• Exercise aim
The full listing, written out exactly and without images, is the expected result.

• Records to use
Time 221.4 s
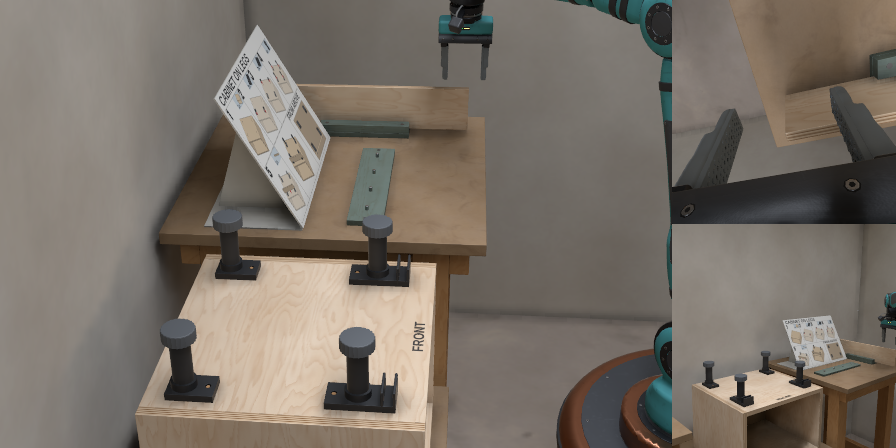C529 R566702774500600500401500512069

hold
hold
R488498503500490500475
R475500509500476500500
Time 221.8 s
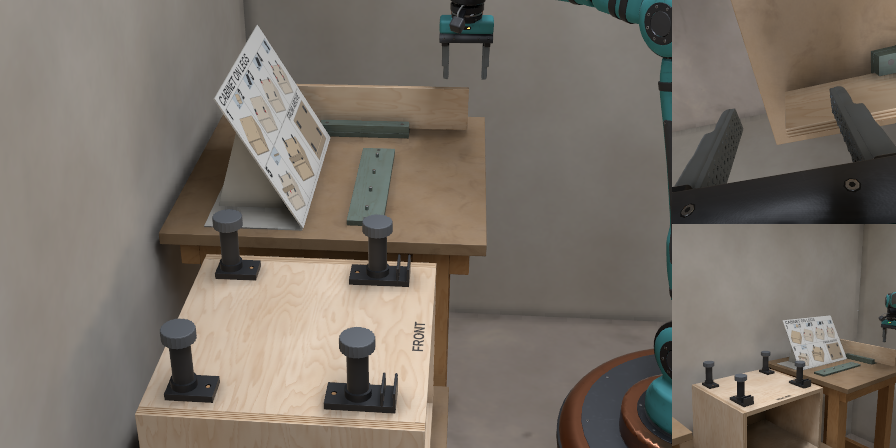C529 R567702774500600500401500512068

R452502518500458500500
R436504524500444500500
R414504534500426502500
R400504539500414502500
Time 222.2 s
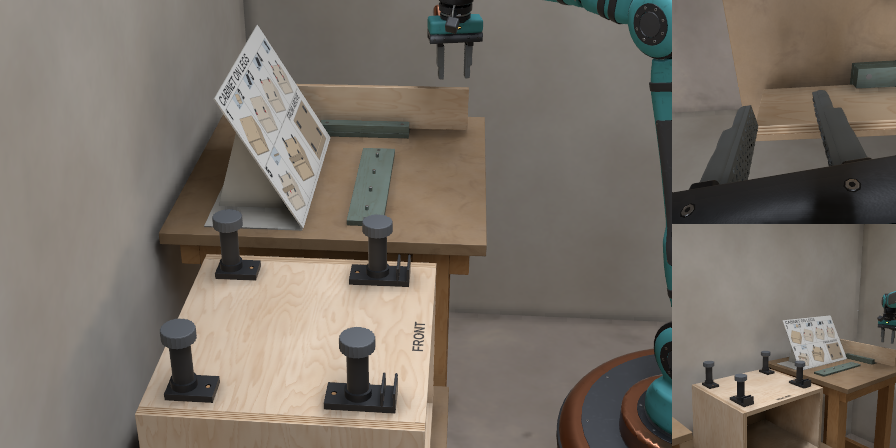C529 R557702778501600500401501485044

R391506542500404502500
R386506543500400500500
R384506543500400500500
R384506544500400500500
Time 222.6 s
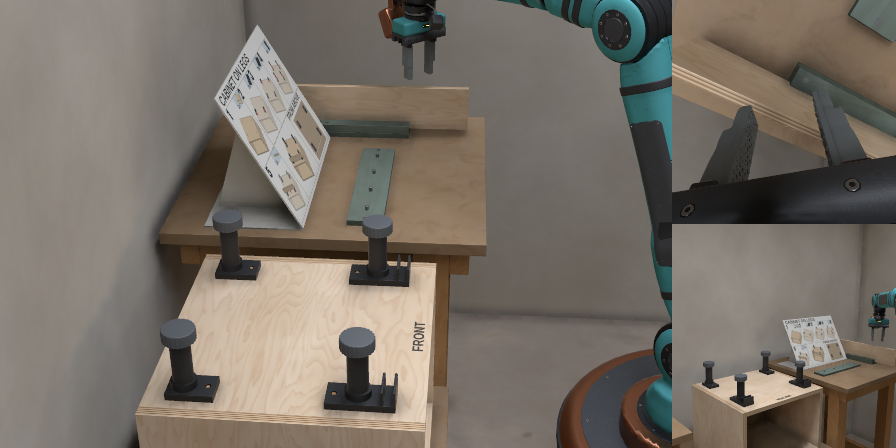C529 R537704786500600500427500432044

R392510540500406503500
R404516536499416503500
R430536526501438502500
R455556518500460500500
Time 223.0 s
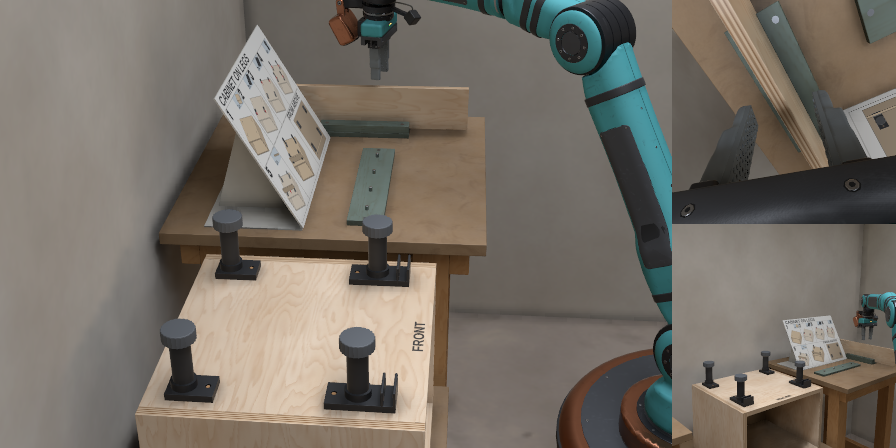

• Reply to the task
Time 221.4 s
C529 R566702774500600500401500512069

hold
hold
R488498503500490500475
R475500509500476500500
Time 221.8 s
C529 R567702774500600500401500512068

R452502518500458500500
R436504524500444500500
R414504534500426502500
R400504539500414502500
Time 222.2 s
C529 R557702778501600500401501485044

R391506542500404502500
R386506543500400500500
R384506543500400500500
R384506544500400500500
Time 222.6 s
C529 R537704786500600500427500432044

R392510540500406503500
R404516536499416503500
R430536526501438502500
R455556518500460500500
Time 223.0 s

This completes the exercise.